WASHINGTON — The Supreme Court advanced the cause of religious freedom Monday in the most closely watched case of its term, ruling that companies cannot be forced to offer insurance coverage for birth control methods they equate with abortion.
The 5-4 decision by the court’s conservative majority, over the vehement objections of liberal justices, dealt a blow to President Obama’s health care law two years after the court came within one vote of striking it down as unconstitutional.
It represented the second consecutive victory at the court for the religious right. Last month, the court upheld the centuries-old tradition of opening government meetings with a prayer, even when nearly all the prayers are Christian.

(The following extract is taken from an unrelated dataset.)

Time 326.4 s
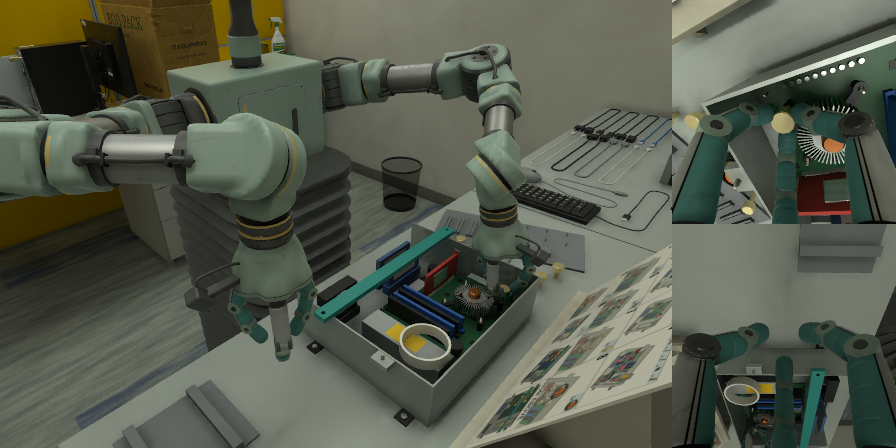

With its combination of controversial issues – religion, abortion, contraception, the health care law, business rights and government regulations – the case had emerged as the most controversial of the term that began in October. Groups on both sides of the debate pitting religious freedom against reproductive rights had inundated the court with briefs.
In the end, the conservatives led by Justice Samuel Alito ruled that the Religious Freedom Restoration Act of 1993 protects closely held for-profit corporations – those controlled by a limited number of shareholders – from the law’s so-called contraception mandate because it burdens their exercise of religion.
The majority claimed that its decision should not deny contraceptives to women employed by the companies because the administration already has devised a workaround for religious non-profits in which insurers, not employers, would provide the coverage. But that accommodation has been challenged by many religious non-profits as inadequate.
Justice Ruth Bader Ginsburg warned that if some companies can avoid covering contraceptives, others could seek religious waivers for other types of health care, such as vaccines or blood transfusions.